= Zamil Group Holding =

Saudi investment holding company

Zamil Group Holding (شركة مجموعة الزامل القابضة) is one of the largest investment holdings in Saudi Arabia with headquarters in Al Khobar, Saudi Arabia. Several of its subsidiaries such as Zamil Steel Company, Sipchem, Zamil Industrial are publicly listed in the Saudi Arabia stock exchange.

==History==
Zamil Group Holding was founded in 1920 in Qassim region in the Kingdom of Saudi Arabia by Sheikh Abdullah Al-Hamad Al-Zamil.

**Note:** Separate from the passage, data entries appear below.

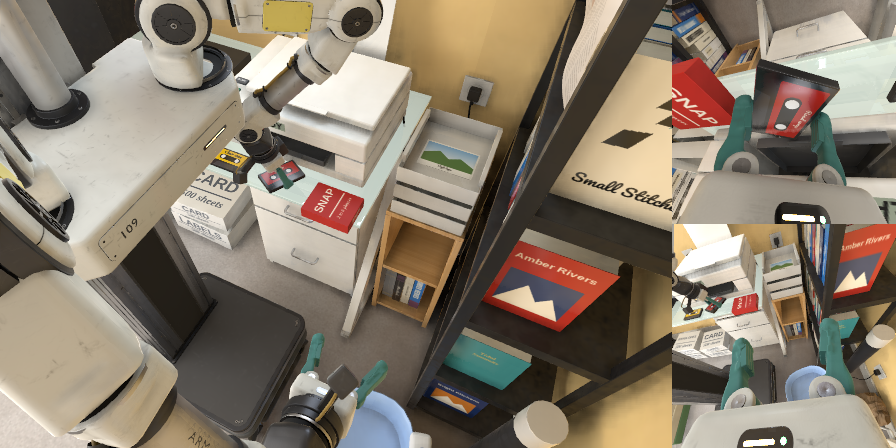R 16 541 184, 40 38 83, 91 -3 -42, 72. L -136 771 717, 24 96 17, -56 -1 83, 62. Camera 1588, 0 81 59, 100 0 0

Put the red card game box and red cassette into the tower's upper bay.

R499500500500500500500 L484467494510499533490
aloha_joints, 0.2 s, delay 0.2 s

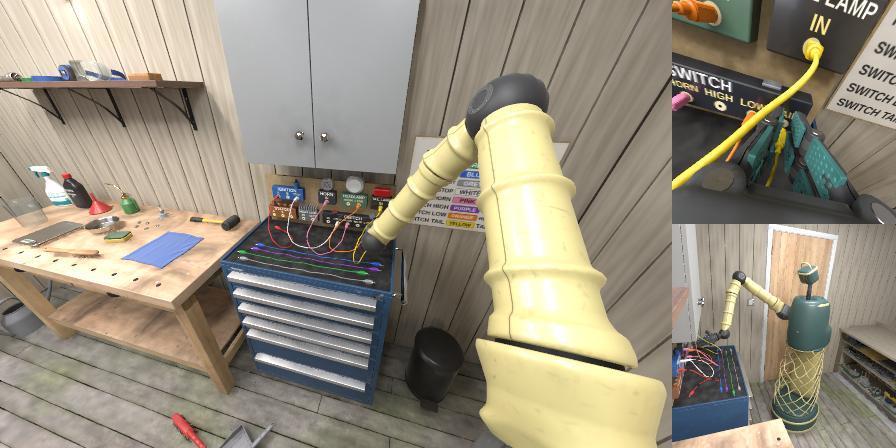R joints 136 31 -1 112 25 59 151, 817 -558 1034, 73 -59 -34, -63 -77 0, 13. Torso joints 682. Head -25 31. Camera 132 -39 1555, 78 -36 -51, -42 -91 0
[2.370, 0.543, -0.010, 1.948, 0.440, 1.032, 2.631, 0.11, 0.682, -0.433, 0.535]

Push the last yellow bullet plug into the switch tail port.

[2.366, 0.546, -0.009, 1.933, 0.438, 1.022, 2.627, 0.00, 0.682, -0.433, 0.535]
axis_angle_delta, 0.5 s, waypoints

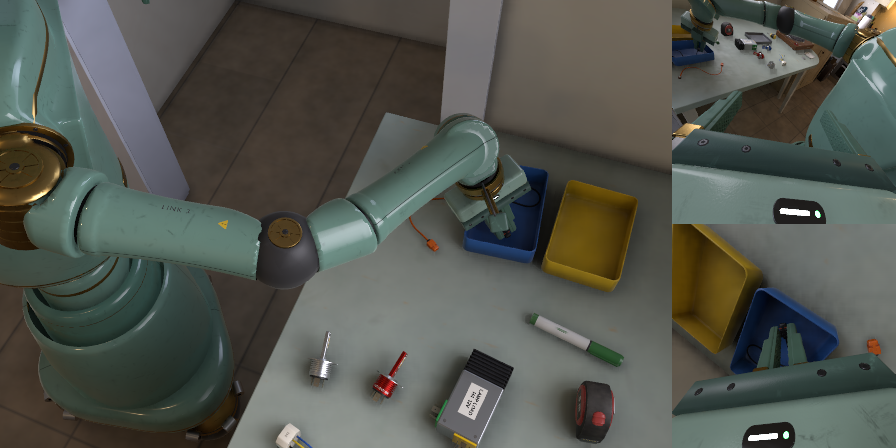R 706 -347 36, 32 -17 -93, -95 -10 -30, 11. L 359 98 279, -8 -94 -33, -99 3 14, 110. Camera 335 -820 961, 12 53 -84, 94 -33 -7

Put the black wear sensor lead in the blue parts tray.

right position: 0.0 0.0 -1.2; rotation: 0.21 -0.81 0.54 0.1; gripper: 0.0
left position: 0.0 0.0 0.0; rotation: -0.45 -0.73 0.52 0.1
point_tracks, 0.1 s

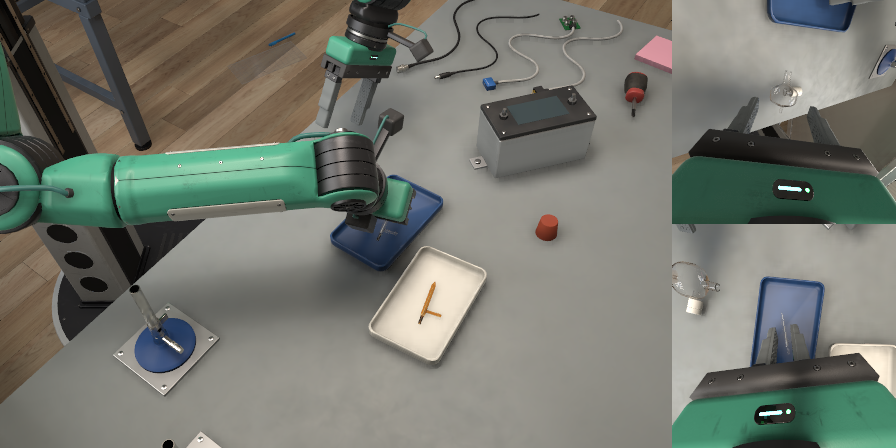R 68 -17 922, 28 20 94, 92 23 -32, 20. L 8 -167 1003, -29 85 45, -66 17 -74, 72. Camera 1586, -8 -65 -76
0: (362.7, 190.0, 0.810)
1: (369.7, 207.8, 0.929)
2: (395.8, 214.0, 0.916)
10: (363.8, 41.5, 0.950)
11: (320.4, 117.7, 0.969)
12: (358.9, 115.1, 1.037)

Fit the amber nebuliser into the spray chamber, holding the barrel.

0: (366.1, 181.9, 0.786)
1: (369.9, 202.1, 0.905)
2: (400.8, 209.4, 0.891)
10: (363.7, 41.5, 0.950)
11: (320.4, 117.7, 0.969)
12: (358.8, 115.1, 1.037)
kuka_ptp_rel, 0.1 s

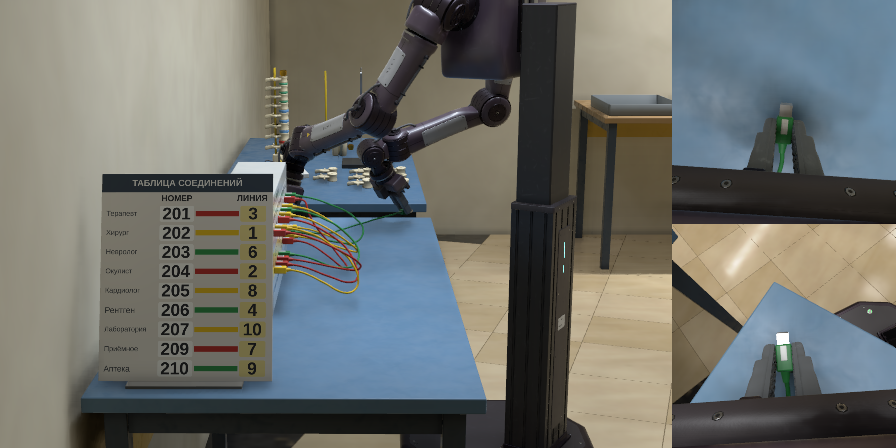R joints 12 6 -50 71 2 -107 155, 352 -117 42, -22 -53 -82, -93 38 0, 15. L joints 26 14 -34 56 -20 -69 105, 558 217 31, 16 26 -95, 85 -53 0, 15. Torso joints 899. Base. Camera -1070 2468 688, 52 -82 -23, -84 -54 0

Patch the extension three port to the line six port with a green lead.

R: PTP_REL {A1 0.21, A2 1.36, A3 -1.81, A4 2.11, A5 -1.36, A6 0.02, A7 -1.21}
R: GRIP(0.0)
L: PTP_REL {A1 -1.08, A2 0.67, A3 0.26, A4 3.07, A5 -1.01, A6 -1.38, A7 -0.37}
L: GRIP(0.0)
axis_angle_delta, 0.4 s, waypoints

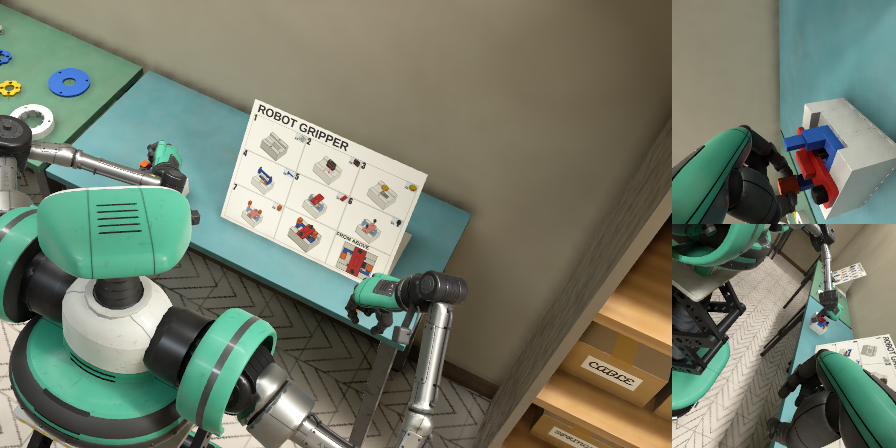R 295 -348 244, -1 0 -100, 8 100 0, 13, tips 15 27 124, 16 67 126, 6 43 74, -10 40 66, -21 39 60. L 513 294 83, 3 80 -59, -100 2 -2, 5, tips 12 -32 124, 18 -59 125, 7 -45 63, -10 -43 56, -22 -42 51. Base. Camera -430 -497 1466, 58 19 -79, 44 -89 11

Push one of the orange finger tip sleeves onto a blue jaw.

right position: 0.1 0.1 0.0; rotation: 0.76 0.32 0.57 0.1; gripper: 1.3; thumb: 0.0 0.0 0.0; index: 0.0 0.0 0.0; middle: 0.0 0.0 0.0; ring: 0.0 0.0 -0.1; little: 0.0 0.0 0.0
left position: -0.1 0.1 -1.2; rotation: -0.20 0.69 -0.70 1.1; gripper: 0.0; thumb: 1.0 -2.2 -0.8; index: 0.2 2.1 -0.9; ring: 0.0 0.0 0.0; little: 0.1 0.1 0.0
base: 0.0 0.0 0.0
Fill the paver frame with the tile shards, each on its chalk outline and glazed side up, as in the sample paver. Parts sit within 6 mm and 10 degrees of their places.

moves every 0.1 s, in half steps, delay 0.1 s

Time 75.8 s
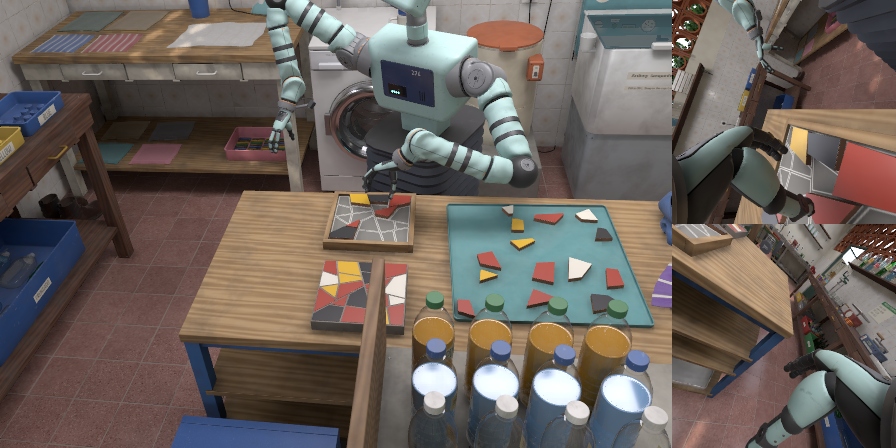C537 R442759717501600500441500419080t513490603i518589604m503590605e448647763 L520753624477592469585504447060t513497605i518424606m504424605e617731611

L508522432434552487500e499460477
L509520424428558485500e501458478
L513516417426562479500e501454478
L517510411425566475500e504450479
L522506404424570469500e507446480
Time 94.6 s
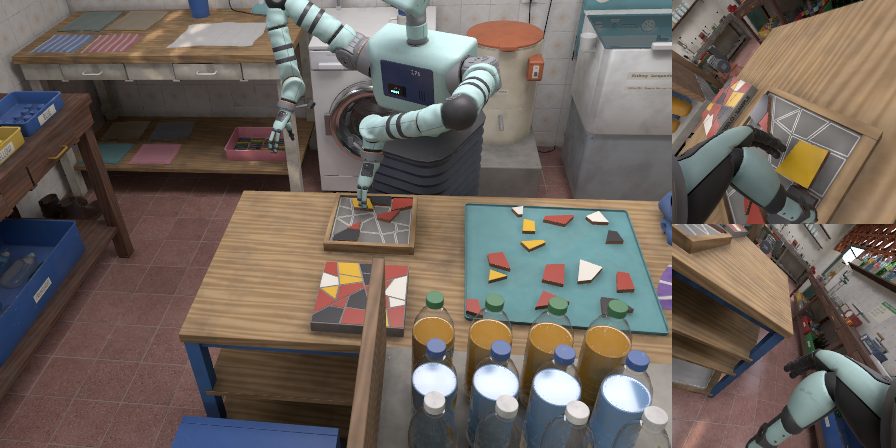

Until 1940 the company operated as a trade and services company, when it diversified into real estate.

In 1974, Zamil Group Holding started manufacturing cooling systems having established Zamil Air Conditioning under the license from Friedrich Air Conditioning Company.

In 1976, Zamil Steel Company was added to Zamil Group and in 1977, Zamil Offshore Services was founded offering engineering and construction services to offshore oil and gas platforms.

In 1998, the company established Zamil Industrial and became the first family company listed on the Saudi Arabia stock exchange.

In 1999, Zamil Group established Sipchem which was a closed joint stock company and was listed on the Saudi Stock exchange in 2006.

In 2004, the company established a petrochemical company Sahara Petrochemical and in 2019 merged with Sipchem.

In June 2010, Zamil Group Holding and Huntsman Corporation, the American petrochemical company, established an ethyleneamine plant in Jubail.

In March 2022, Zamil Offshore, a shipbuilder branch in Zamil Group Holding, joined Navantia, Spanish state-owned shipbuilding company, in building interceptors for the vessels of the Royal Saudi Navy.